TropComplique / FaceBoxes-tensorflow

A fast face detector
MIT License
179 stars 66 forks source link

Is it applicable to add landmark detection in this network #3

Open tenggyut opened 6 years ago

tenggyut commented 6 years ago

According to the paper, Faceboxes seems a good replacement of MTCNN in Face Detection Area. But MTCNN has a built in landmark detection, I wonder it is applicable to change faceboxes into a joint multi task network just like MTCNN?

Also Any idea about filling the performance gap between this implementation and the caffe one?

Thanks

tirtile commented 6 years ago

I was try to combine this model with onet in MTCNN to detect face and landmarks, it works well.

tenggyut commented 6 years ago

How to combine onet with faceboxes?use faceboxes's prediction as onet's input?

tirtile commented 6 years ago

Yes. But, change it to a multi task network and retrain it may be better.

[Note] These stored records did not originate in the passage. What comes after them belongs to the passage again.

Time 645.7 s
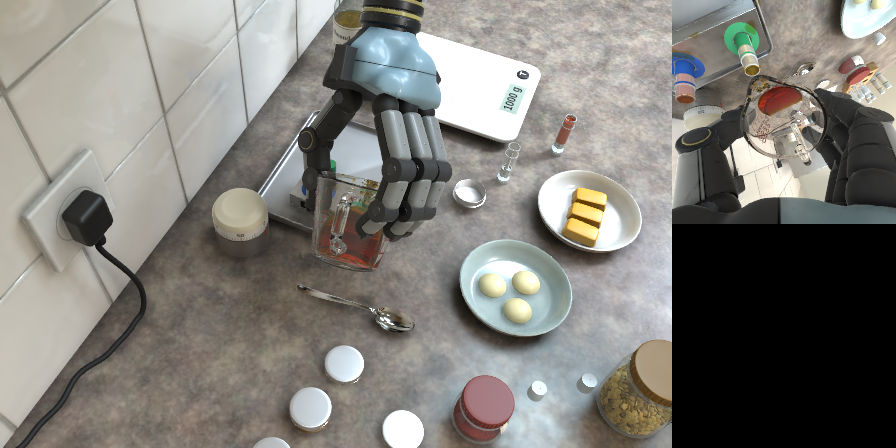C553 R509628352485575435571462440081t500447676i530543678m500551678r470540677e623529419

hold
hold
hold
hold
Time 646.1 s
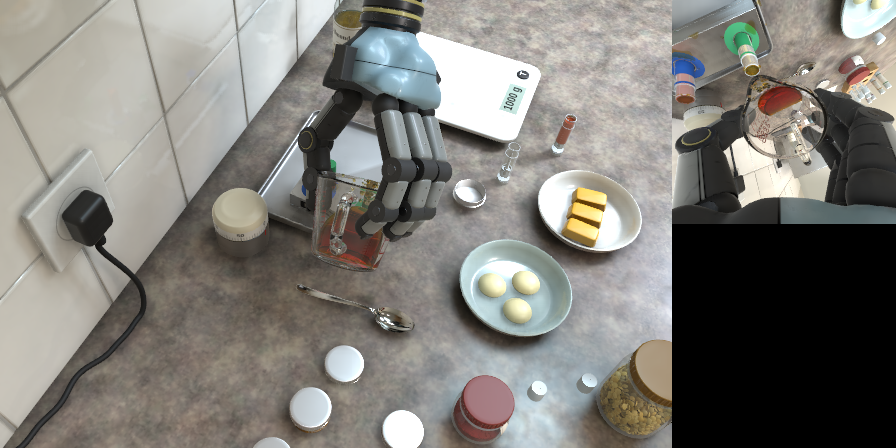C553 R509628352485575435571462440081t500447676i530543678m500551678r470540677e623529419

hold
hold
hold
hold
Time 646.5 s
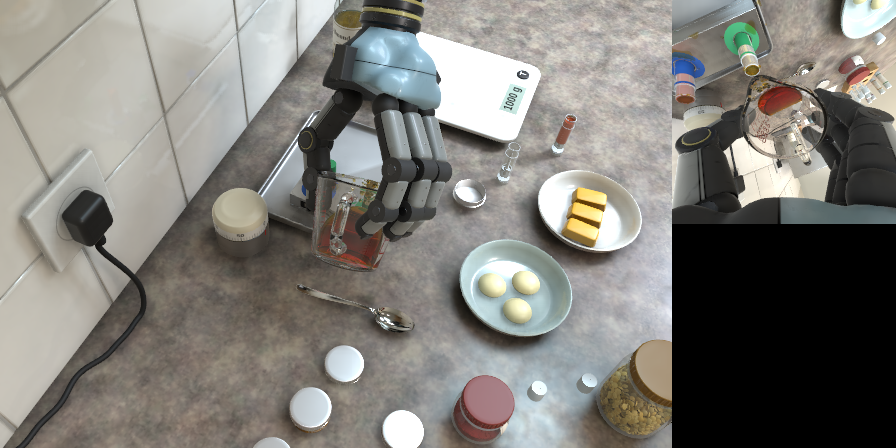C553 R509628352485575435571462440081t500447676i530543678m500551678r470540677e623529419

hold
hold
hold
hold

tenggyut commented 6 years ago

But the feature map generated by faceboxes is not reused, so may hurt the runtime efficiency?

Also, did you reproduce the performance described in the original paper?

tirtile commented 6 years ago

Yep. No, I haven't retrained yet.

TropComplique commented 6 years ago

Hi. It is a good idea to use onet with FaceBoxes to detect facial landmarks.

But you could also train a simple keypoint detector by yourself. Here is an example of training a simple and fast (~0.5 ms on GTX 1080) 5-keypoints detector: https://github.com/TropComplique/wing-loss (it is not completely finished yet). It is an implementation of this: https://arxiv.org/abs/1711.06753.

I believe that it will be hard to train FaceBoxes for keypoint prediction using multitask loss. Because we will need a lot of training data:
images with a lot of face bounding boxes + keypoints for each face.
But we only have data like this:
images with only one face and keypoints for it. For example, CelebA dataset. And this: images with a lot of face bounding boxes only. For example, WIDER dataset.

And I believe onet is trained on face crops only. I mean, it sees only close face regions during training.